Opening Note: This is one of the most defeating pieces I’ve ever sat down to write. I do not intend it as further demoralization in a sea of ubiquitous bad news and unprecedented unmooring. I intend it rather, as a modest addition to the beautiful calls issued by fellow educators in the past weeks to just Slow. Ourselves. Down. I am writing a series of quick autoethnographic snapshots of life as a graduate student-mother right now with the much more important intention of arguing that whatever I’m facing, students and workers with far less privilege and stability than I enjoy right now are facing much worse. At this time, we cannot prioritize academic rigor or “excellence,” whatever that means. We can at best attempt to provide some frameworks to help our students process what is happening (even though none of us really knows what is happening), or some modicum of distraction. Mostly though, we can model the urgency to choose care over “continuity.”

March 25, 2020Brown University announced yesterday that it would be freezing all hiring for the rest of this year, and for the 2020-2021 Fiscal Year. I feel like it’s only a matter of time before other schools follow suit. My plans for going on the job market next year are looking increasingly grim.
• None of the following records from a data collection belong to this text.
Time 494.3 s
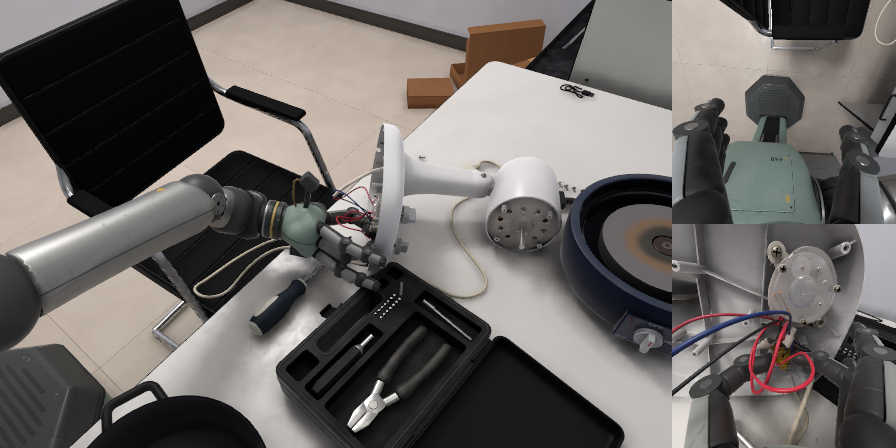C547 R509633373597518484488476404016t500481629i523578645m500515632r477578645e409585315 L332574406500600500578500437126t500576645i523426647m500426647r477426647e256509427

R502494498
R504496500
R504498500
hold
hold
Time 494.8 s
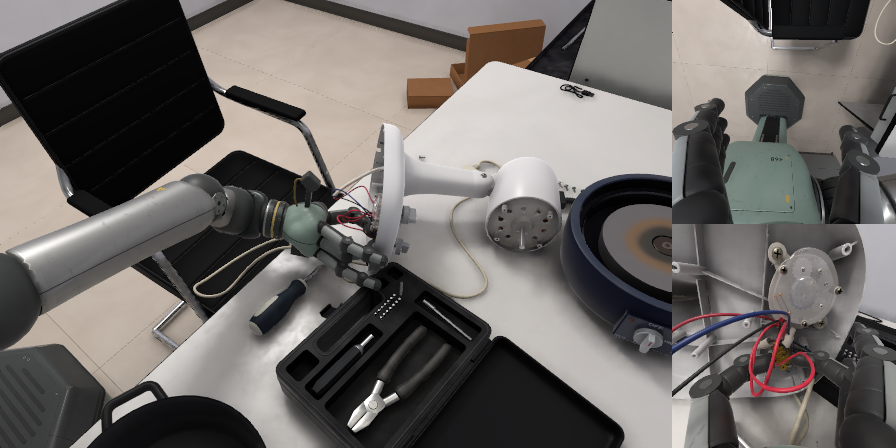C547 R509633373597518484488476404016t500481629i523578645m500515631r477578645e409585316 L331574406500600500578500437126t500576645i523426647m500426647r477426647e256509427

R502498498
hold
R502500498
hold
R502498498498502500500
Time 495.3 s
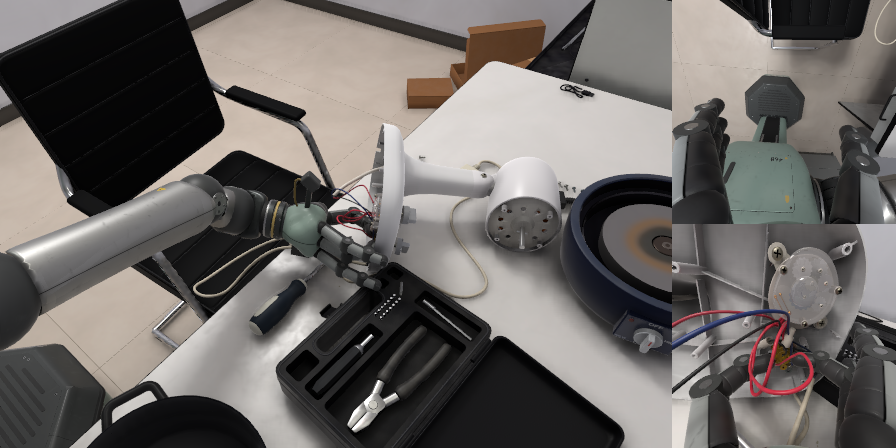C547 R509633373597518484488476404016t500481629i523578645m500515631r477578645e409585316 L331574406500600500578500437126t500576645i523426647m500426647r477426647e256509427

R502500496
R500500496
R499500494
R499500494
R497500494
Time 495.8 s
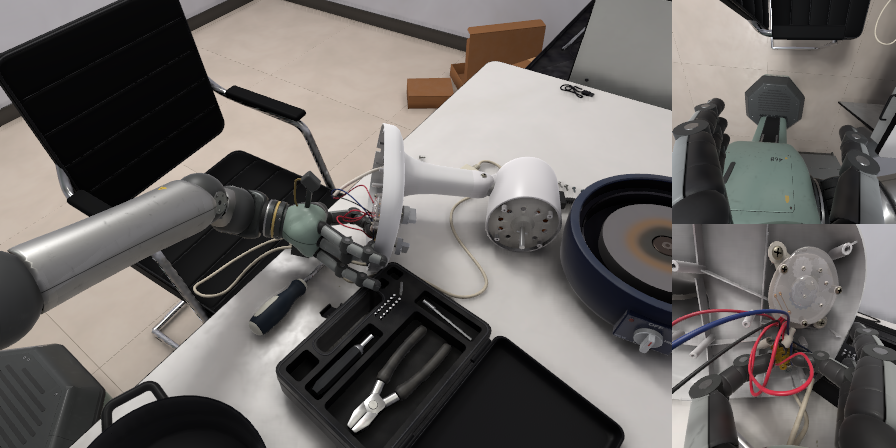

And because of the bottle neck such a freeze will generate in all of academia, said plans will likely remain thwarted throughout the next year as well. Faced with shrinking job prospects in a market that already felt impossible, I’m experiencing a profound sense of disorientation as to what I should be spending my days doing.My life as a grad student mother before all this was very much defined by a house-of-cards balance between time and efficiency. But at least I had a relatively solid idea of what constituted an “efficient” use of my time (advancing on a dissertation chapter, applying for a grant, grading, prepping discussion section). But now I feel no anchor, no framework of rationality informing my decisions about what to do next. My husband and I are taking three-hour shifts to watch our thirteen-month old child. When I hand our baby-baton off to him and sit down at my desk, I stare at my computer screen not even knowing where to start. Should I be writing this piece or getting ahead a few weeks on recording my lectures because who knows what’s going to happen next? Should I go stock up on my anxiety medication because who knows what’s going to happen next (an uncertainty which, of course, is making me more anxious)? Should I call my parents in New York City yet again to yell at them to stop sitting on public benches during their beloved Central Park walks, because who knows what’s going to happen next? Should I say screw it all and just go spend time with my son and partner, because no matter what happens next, nothing else could ever matter more?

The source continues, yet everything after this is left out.